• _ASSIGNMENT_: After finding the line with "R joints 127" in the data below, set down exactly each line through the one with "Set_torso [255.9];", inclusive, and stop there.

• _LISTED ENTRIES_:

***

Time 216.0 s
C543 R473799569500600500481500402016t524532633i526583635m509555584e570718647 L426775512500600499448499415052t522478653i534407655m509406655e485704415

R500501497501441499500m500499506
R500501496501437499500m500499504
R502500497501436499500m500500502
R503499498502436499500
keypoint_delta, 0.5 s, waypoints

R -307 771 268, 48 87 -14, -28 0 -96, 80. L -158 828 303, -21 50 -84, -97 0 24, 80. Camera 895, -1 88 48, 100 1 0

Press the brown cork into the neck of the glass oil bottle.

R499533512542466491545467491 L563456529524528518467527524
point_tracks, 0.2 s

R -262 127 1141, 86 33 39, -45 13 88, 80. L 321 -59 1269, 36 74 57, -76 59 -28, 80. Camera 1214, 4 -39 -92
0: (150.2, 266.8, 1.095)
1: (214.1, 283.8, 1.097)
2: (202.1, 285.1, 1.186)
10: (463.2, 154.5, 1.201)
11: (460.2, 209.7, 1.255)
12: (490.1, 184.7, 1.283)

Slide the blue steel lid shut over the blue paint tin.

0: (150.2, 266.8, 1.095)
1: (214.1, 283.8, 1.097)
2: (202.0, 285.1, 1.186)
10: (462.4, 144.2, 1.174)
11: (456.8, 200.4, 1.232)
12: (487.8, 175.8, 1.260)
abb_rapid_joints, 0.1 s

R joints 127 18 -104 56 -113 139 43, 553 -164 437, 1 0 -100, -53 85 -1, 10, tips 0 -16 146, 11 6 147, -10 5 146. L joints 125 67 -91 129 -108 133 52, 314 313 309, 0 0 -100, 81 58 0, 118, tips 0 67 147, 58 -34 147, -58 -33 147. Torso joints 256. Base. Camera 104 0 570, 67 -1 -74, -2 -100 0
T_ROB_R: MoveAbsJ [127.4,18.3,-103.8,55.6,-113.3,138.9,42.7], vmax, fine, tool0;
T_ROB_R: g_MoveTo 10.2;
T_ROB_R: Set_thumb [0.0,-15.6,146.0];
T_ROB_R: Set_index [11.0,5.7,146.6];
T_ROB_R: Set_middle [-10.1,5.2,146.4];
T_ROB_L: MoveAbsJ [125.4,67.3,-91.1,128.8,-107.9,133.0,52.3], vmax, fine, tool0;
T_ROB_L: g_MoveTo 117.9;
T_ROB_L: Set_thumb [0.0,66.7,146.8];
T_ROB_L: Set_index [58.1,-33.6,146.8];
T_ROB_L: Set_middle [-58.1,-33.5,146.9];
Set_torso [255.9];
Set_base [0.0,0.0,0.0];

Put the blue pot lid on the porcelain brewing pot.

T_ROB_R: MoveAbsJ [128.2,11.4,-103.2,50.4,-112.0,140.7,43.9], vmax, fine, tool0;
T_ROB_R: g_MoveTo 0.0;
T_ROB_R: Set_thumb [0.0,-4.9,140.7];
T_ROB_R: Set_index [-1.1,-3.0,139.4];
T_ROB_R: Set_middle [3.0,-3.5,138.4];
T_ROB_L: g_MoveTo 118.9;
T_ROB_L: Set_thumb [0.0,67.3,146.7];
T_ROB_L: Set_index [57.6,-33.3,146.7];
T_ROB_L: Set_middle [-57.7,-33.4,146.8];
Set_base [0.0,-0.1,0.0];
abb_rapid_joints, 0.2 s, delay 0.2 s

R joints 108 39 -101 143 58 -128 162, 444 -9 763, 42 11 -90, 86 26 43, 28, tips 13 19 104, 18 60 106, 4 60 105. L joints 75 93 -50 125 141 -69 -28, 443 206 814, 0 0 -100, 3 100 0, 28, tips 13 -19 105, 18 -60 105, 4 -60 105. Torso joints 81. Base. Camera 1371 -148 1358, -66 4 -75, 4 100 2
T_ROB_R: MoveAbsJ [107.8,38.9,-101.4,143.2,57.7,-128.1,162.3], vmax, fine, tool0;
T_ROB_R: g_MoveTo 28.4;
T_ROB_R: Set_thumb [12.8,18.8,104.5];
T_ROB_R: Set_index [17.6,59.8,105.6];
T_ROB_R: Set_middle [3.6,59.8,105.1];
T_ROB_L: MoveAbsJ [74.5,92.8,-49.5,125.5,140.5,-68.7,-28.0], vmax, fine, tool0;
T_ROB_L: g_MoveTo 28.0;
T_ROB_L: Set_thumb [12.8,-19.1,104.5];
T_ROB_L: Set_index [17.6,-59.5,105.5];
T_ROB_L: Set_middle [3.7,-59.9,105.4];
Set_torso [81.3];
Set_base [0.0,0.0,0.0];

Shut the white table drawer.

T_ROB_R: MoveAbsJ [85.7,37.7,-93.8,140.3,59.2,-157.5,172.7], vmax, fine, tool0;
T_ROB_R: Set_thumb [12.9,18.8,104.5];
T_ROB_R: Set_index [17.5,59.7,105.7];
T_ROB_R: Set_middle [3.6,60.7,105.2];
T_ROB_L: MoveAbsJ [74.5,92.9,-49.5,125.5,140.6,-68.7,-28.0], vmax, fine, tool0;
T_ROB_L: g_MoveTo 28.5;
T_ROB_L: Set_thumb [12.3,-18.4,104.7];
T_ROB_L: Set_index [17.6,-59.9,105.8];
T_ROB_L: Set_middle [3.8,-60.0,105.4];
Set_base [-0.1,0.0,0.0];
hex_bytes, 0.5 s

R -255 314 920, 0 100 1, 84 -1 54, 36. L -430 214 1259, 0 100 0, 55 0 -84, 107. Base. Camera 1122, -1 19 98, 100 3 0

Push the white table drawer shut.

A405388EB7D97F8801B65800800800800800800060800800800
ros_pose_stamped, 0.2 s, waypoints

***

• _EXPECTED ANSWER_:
R joints 127 18 -104 56 -113 139 43, 553 -164 437, 1 0 -100, -53 85 -1, 10, tips 0 -16 146, 11 6 147, -10 5 146. L joints 125 67 -91 129 -108 133 52, 314 313 309, 0 0 -100, 81 58 0, 118, tips 0 67 147, 58 -34 147, -58 -33 147. Torso joints 256. Base. Camera 104 0 570, 67 -1 -74, -2 -100 0
T_ROB_R: MoveAbsJ [127.4,18.3,-103.8,55.6,-113.3,138.9,42.7], vmax, fine, tool0;
T_ROB_R: g_MoveTo 10.2;
T_ROB_R: Set_thumb [0.0,-15.6,146.0];
T_ROB_R: Set_index [11.0,5.7,146.6];
T_ROB_R: Set_middle [-10.1,5.2,146.4];
T_ROB_L: MoveAbsJ [125.4,67.3,-91.1,128.8,-107.9,133.0,52.3], vmax, fine, tool0;
T_ROB_L: g_MoveTo 117.9;
T_ROB_L: Set_thumb [0.0,66.7,146.8];
T_ROB_L: Set_index [58.1,-33.6,146.8];
T_ROB_L: Set_middle [-58.1,-33.5,146.9];
Set_torso [255.9];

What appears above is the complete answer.